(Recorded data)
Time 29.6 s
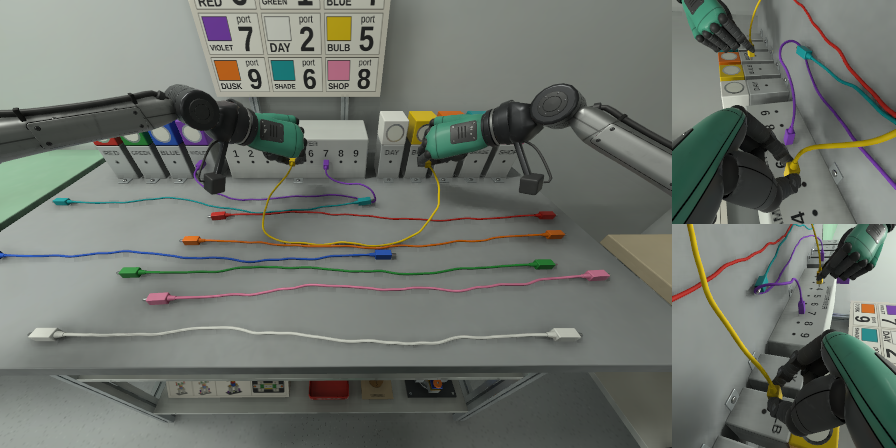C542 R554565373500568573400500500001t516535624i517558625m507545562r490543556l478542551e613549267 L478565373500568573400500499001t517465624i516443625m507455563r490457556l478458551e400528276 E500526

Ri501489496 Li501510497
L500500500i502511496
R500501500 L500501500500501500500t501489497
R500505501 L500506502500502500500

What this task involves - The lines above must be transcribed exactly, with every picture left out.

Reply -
Time 29.6 s
C542 R554565373500568573400500500001t516535624i517558625m507545562r490543556l478542551e613549267 L478565373500568573400500499001t517465624i516443625m507455563r490457556l478458551e400528276 E500526

Ri501489496 Li501510497
L500500500i502511496
R500501500 L500501500500501500500t501489497
R500505501 L500506502500502500500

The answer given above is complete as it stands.